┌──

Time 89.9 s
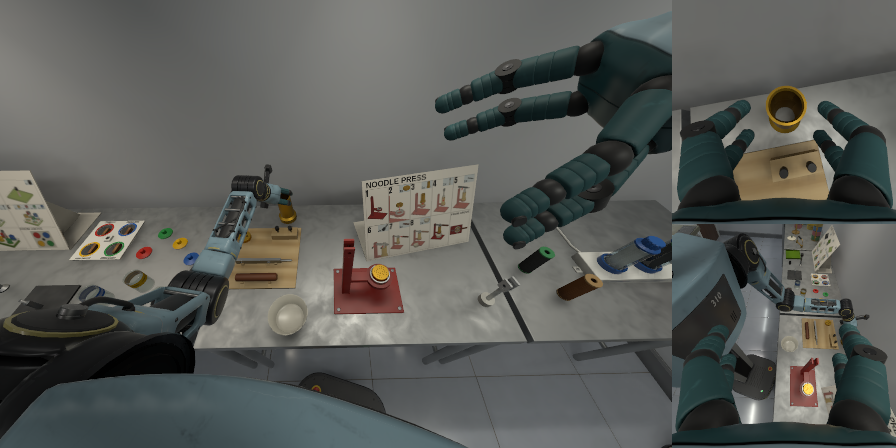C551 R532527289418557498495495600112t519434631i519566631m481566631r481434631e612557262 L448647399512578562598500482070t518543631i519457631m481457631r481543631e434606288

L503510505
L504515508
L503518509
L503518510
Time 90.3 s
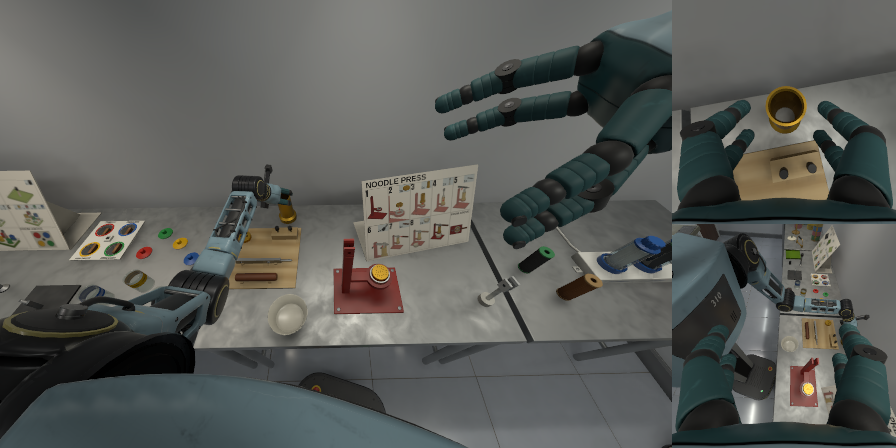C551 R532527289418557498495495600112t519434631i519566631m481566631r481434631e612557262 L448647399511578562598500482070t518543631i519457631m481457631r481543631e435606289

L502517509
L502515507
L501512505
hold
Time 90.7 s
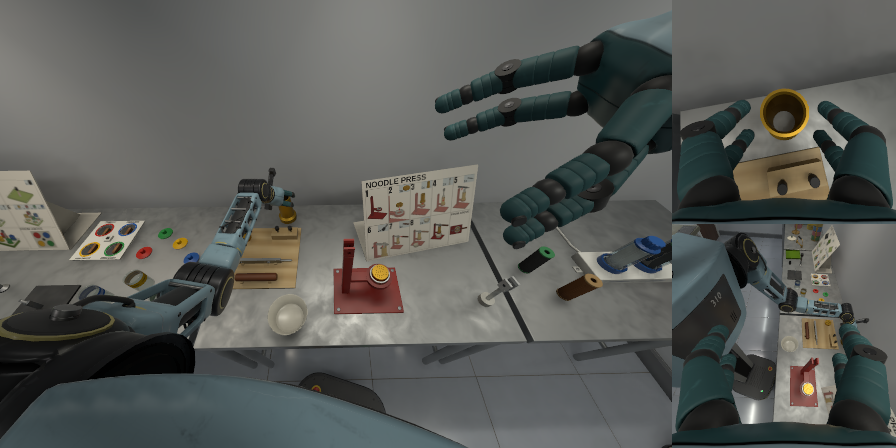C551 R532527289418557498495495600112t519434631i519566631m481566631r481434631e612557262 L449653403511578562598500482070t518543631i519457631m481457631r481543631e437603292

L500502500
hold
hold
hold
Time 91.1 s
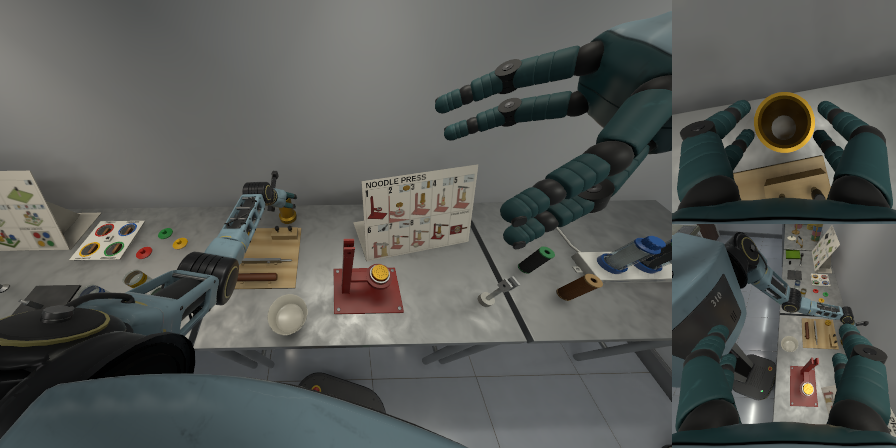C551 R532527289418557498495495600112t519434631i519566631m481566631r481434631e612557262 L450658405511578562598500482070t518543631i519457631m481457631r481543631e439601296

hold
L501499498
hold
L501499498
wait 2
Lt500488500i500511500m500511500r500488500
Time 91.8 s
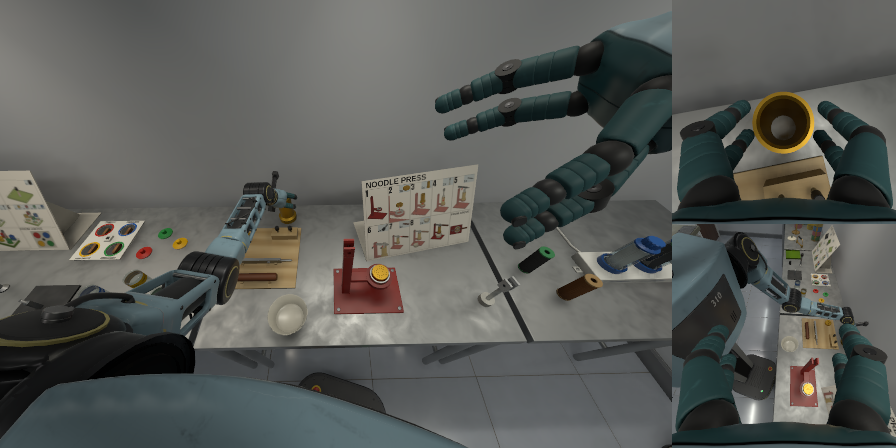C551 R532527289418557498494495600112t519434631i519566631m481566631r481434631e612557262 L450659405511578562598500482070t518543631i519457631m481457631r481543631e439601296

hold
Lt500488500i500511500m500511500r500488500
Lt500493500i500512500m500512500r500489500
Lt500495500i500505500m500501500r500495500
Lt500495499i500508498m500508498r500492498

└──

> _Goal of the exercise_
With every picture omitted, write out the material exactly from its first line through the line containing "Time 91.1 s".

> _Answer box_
Time 89.9 s
C551 R532527289418557498495495600112t519434631i519566631m481566631r481434631e612557262 L448647399512578562598500482070t518543631i519457631m481457631r481543631e434606288

L503510505
L504515508
L503518509
L503518510
Time 90.3 s
C551 R532527289418557498495495600112t519434631i519566631m481566631r481434631e612557262 L448647399511578562598500482070t518543631i519457631m481457631r481543631e435606289

L502517509
L502515507
L501512505
hold
Time 90.7 s
C551 R532527289418557498495495600112t519434631i519566631m481566631r481434631e612557262 L449653403511578562598500482070t518543631i519457631m481457631r481543631e437603292

L500502500
hold
hold
hold
Time 91.1 s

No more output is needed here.